Right. Like he was going to talk with her about it. No way was he giving her the satisfaction of watching the aftereffects of her handiwork. He was not going to admit that she’d scared the bejeebers out of him, or that he was now genuinely worried about the future of this movie. Was she a nut ball operating alone? Or was she working for someone who’d hired her to do this? “No clue what happened, babe.”

“Oh.”

Yeah. Oh.
“Hey, I’ve got to put Minerva to bed. After I’m done buttoning her up, though, do you want to get a beer or something? I could meet you back at the motel in a few hours.”

He could already see it coming now. Steve’s next assignment for him was going to be to get close to Marley.
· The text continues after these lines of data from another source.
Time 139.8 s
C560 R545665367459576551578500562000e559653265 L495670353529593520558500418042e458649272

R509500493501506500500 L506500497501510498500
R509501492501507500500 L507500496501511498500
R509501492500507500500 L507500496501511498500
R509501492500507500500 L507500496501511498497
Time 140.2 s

Win her trust. Hell, maybe even to convince her he was hot for her. Not that something like that would be too much of a stretch for him. She really was an attractive woman. But he couldn’t take her to bed for a little out-of-school pillow talk. Even he had his limits. He would have to find another way to make her talk.

He was startled out of his grim thoughts by her unsure answer to his invitation. “A beer? Um. I guess so. Yeah. Sure.”
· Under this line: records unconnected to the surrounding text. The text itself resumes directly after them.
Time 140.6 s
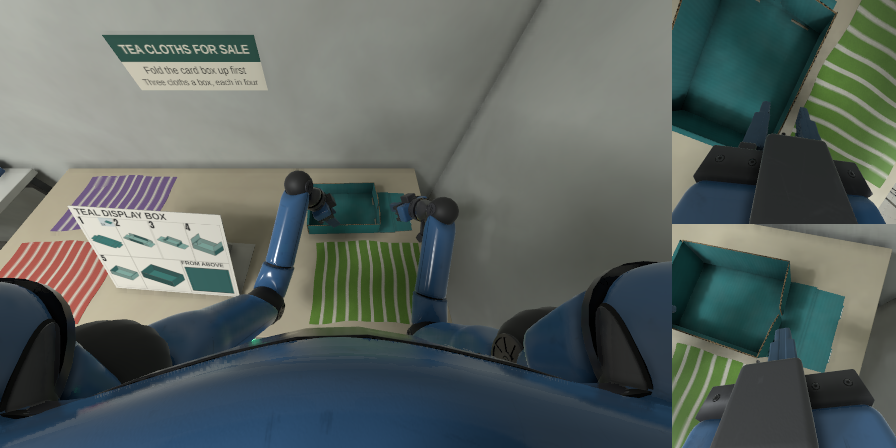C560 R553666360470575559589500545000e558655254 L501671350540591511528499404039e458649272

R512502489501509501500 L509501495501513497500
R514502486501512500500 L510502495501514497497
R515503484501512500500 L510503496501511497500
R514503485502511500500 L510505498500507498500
She was cute when she got flustered. “Great,” he replied, a little startled to realize he really meant it. She was about as far from his usual type as a girl could get. And yet, there was something about her...

* * *

Marley watched Archer stride away. She figured she’d earned the right to admire the hot ass she’d just saved. Truth be told, she wasn’t that worried about the director’s reaction to their unscheduled filming. Turnow was going to love the footage she’d shot, or she wasn’t half the photographer she thought she was, and he wasn’t half the visionary everyone said he was.

“That man has one fine caboose.”

She looked up sharply at the tall, lean, African-American man who’d stopped beside her to ogle Archer. “Hi. I’m Marley. Camerawoman.”

“Tyrone. Makeup. Damn, girl, you got good taste. Everyone on the crew’s talking about the new, hot-stick helicopter pilot. Did I hear him invite you out for drinks?”

“It’s just a beer. A guy like him would never be really interested in a girl like me.”

The makeup artist threw her a withering glare. “Why the hell not?”

“Look at me. I’m as plain as mud and he’s...he’s...godlike.”

Tyrone studied her critically. Reached out to grasp her chin and turn her face side to side. “Good bones. Great skin. Best features are your sweet eyes and those divine lips. With a little Tyrone magic, you’d be pretty smokin’ hot, yourself. You’ve got a Marilyn Monroe quality to you.”

She didn’t know whether to laugh aloud or snort in disbelief. She settled for asking, “Are you high?”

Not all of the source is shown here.